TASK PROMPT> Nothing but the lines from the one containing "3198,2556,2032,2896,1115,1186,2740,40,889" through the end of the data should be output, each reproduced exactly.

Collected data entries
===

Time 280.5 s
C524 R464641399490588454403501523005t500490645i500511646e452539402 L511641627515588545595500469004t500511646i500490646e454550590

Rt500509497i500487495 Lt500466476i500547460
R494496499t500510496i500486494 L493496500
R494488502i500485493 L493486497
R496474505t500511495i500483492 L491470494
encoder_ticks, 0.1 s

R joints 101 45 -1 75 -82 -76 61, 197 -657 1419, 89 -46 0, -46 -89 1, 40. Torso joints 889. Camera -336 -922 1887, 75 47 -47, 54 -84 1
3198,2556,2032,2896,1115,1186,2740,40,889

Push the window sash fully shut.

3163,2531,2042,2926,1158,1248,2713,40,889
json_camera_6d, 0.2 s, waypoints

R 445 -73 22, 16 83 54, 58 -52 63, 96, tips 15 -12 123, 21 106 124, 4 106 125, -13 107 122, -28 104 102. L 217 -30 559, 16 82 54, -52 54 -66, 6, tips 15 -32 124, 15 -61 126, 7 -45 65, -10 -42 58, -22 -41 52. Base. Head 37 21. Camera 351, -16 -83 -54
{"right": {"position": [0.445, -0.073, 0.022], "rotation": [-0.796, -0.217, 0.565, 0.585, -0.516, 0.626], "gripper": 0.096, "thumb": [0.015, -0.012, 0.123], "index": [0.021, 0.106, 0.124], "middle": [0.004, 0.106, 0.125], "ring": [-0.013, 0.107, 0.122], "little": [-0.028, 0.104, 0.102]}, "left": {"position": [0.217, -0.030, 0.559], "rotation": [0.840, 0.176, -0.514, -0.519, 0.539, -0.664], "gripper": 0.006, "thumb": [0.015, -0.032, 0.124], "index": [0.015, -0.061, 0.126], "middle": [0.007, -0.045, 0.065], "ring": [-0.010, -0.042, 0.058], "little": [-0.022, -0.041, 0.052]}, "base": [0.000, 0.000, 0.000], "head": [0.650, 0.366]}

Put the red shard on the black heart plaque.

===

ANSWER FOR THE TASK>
3198,2556,2032,2896,1115,1186,2740,40,889

Push the window sash fully shut.

3163,2531,2042,2926,1158,1248,2713,40,889
json_camera_6d, 0.2 s, waypoints

R 445 -73 22, 16 83 54, 58 -52 63, 96, tips 15 -12 123, 21 106 124, 4 106 125, -13 107 122, -28 104 102. L 217 -30 559, 16 82 54, -52 54 -66, 6, tips 15 -32 124, 15 -61 126, 7 -45 65, -10 -42 58, -22 -41 52. Base. Head 37 21. Camera 351, -16 -83 -54
{"right": {"position": [0.445, -0.073, 0.022], "rotation": [-0.796, -0.217, 0.565, 0.585, -0.516, 0.626], "gripper": 0.096, "thumb": [0.015, -0.012, 0.123], "index": [0.021, 0.106, 0.124], "middle": [0.004, 0.106, 0.125], "ring": [-0.013, 0.107, 0.122], "little": [-0.028, 0.104, 0.102]}, "left": {"position": [0.217, -0.030, 0.559], "rotation": [0.840, 0.176, -0.514, -0.519, 0.539, -0.664], "gripper": 0.006, "thumb": [0.015, -0.032, 0.124], "index": [0.015, -0.061, 0.126], "middle": [0.007, -0.045, 0.065], "ring": [-0.010, -0.042, 0.058], "little": [-0.022, -0.041, 0.052]}, "base": [0.000, 0.000, 0.000], "head": [0.650, 0.366]}

Put the red shard on the black heart plaque.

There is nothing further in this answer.